Il ministero della Difesa italiano ha sottolineato che i nostri militari sono al sicuro: a Mogadiscio c‘è un contingente italiano che opera nell’ambito della missione europea (Eutm) in Somalia, che ha l’obiettivo di rafforzare il governo federale di transizione somalo, attraverso la consulenza alle istituzioni di difesa somale e l’addestramento militare.

Shabaab di solito compie imboscate contro le forze di sicurezza, ma l’attentato di oggi, contro una base nel cuore della capitale, alza il livello delle azioni del gruppo e dunque le preoccupazioni del governo, così come di Paesi come Italia o Stati Uniti che assistono lo Stato somalo contro i ribelli jihadisti che da una decina di anni aumentano l’instabilità nazionale e regionale.

L’attacco è probabilmente anche un messaggio di risposta alla riapertura dello stadio che si trova vicino alla caserma.
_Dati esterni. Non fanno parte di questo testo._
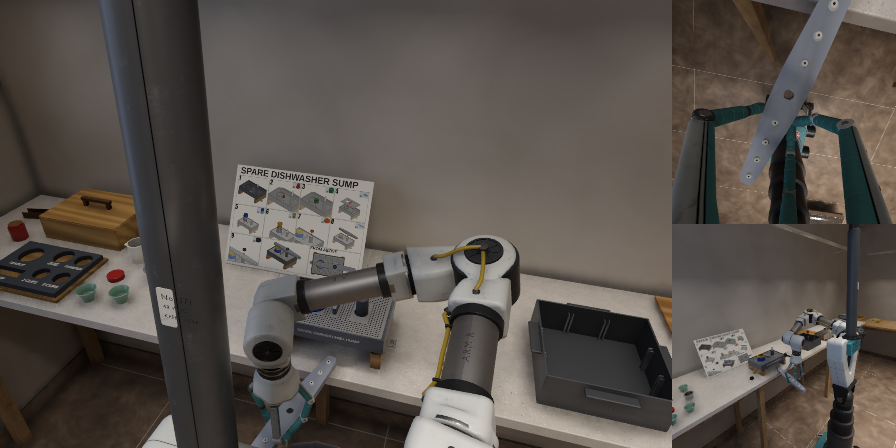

Chiuso per sedici anni, lo scorso mese la ristrutturazione è stata inaugurata alla presenza delle massime istituzioni somale anche come simbolo di una forte volontà per il ritorno alla normalità nonostante i tempi difficili.

Ma Shabaab, come tutte le organizzazioni terroristiche jihadiste, sopravvive nel caos — contesto che le permette di spingere la propaganda e creare proseliti (e dunque acquisire forza). È dunque contraria a ogni forma di stabilizzazione. Oppure, se si volesse cercare una motivazione, si potrebbe pensare al fatto che l’attacco arriva nel giorno in cui il Parlamento avrebbe dovuto estendere di 24 mesi il mandato del presidente Farmaajo.

Il gruppo islamista somalo sta combattendo il governo sostenuto dalle Nazioni Unite e dal 2011 a oggi e ha effettuato una lunga serie di attacchi in tutta la regione. L’organizzazione, alleata di al-Qaeda e non dello Stato islamico nella divisione interna al jihadismo sunnita, è stata sconfitta dalla maggior parte delle principali città che un tempo controllava, ma rimane una pericolosa minaccia.